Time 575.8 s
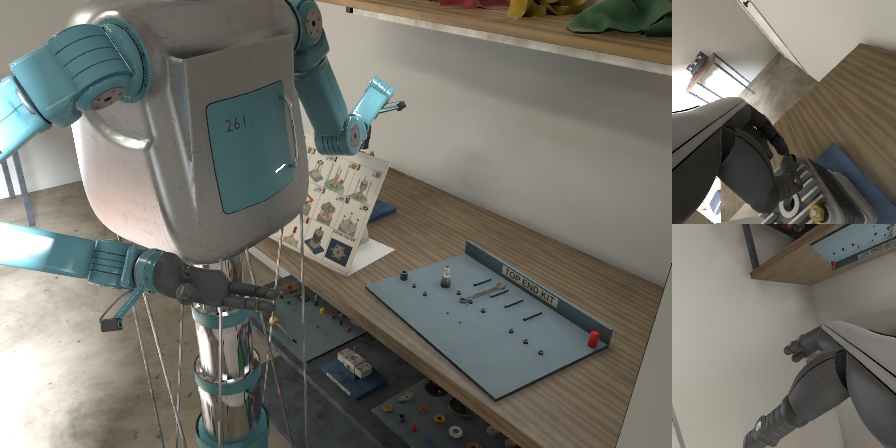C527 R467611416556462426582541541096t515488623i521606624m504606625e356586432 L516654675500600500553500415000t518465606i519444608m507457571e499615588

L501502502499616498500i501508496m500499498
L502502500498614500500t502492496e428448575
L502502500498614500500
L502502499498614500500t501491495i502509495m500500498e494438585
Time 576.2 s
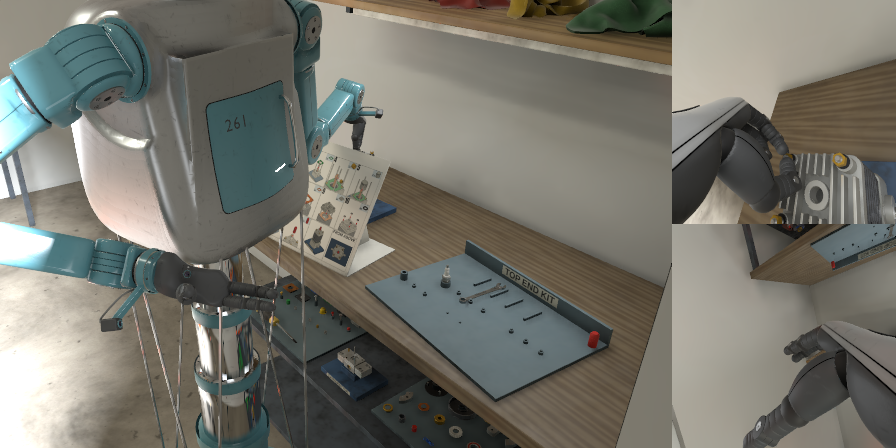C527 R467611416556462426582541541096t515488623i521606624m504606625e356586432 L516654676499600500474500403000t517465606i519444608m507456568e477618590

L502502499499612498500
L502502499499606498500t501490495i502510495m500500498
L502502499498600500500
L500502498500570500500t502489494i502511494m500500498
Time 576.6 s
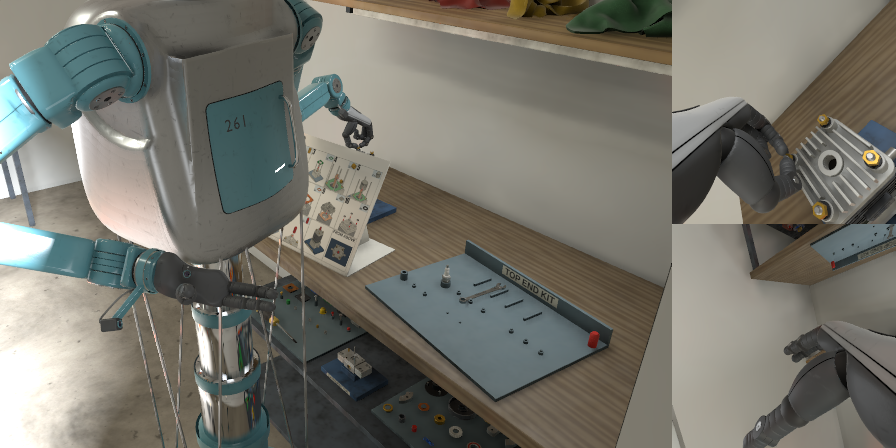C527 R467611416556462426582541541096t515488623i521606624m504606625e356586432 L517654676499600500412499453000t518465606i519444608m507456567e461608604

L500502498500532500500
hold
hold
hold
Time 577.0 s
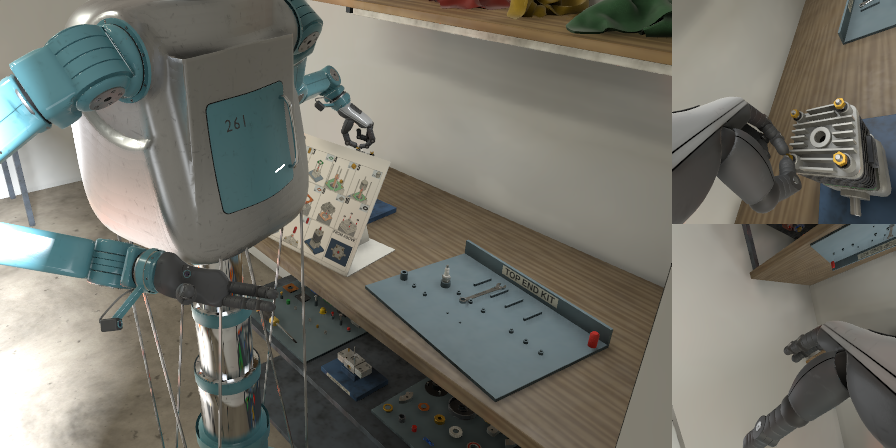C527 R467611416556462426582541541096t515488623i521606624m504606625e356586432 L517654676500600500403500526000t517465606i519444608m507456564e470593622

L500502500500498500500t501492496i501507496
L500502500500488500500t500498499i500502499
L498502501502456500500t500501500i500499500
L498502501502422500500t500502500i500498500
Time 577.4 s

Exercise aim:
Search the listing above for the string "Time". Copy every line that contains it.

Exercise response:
Time 575.8 s
Time 576.2 s
Time 576.6 s
Time 577.0 s
Time 577.4 s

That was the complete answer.